Wrong on all counts. :rolleyes:

But I probably should stop feeding the troll.
 
She knelt beside me and I felt a fingertip trace its way slowly, gently caressing, more fingertips resting nearby. It went on for a minute or two, soothed me at a time I had a pretty good idea what would come next, and dreaded it.
That's still really clunky. I had to read it twice to parse it. Aside from nebulous, ghostly fingertips (are they hers, I assume so), I can't make sense of the two "its" in the second sentence. The first "it" appears to be the caress, but the last "it" is something else, yet to happen. It's a torturous sentence to navigate, that's for sure; very confusing. If the whole story is similarly written, I'm not sure how long I'd last, trying to read it.
 
That's still really clunky. I had to read it twice to parse it. Aside from nebulous, ghostly fingertips (are they hers, I assume so), I can't make sense of the two "its" in the second sentence. The first "it" appears to be the caress, but the last "it" is something else, yet to happen. It's a torturous sentence to navigate, that's for sure; very confusing. If the whole story is similarly written, I'm not sure how long I'd last, trying to read it.
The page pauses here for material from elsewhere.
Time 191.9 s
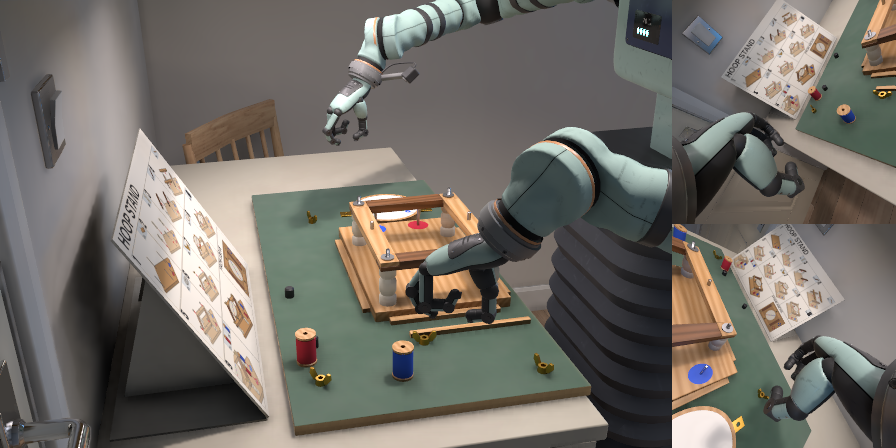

Give it a whirl, if you like. I did that for one of your pieces back in February, on another thread. It's the very first paragraph in the chapter so you won't have to read far, and of course the words I redacted here are present there so the context of "dreaded" in that sentence should make more sense. But of course it's the last regular chapter in a 40K-word book, so if you really wanted the full context you would have to go back a bit further, though that shouldn't be necessary.

Most people seem to like my stuff here, notwithstanding the 1-star bomb that just landed on this newest chapter. I expect it won't be the last.
 
If the writing works, if it's comprehensible and interesting and entertaining and in a pinch, defensible, which in this case it is, then ... it works.

You've had at least 8 people on this thread with writing experience tell you that the sentences were incomprehensible and/or ungrammatical. Therefore, they're incomprehensible. The problems were pointed out to you, and you didn't respond or acknowledge them. You ignored the advice that was being given to you. If you are going to ask people to take time to respond to your writing, you should listen carefully to what they have to say and try to learn from them.

I'm not trying to pile on. Like most of the others on this thread, I posted a reply to try to be helpful, and to give constructive criticism. If the same 8 authors posted similar kinds of comments to something I wrote, I'd damn well change it, because if they didn't understand it then I obviously wouldn't be writing it correctly.

As just one example you didn't respond to: the word "It" to start the second sentence. It's a pronoun with no noun antecedent. What does "it" refer to? Nothing. Nobody knows what "it" refers to. I don't think you do. This was pointed out to you, and you ignored it. It's not a matter of taste or discretion or style. It's basic grammar and clarity. I won't regurgitate the other points because they've already been made, but the problem with "It" gives you a flavor of the problems that pervade the two sentences.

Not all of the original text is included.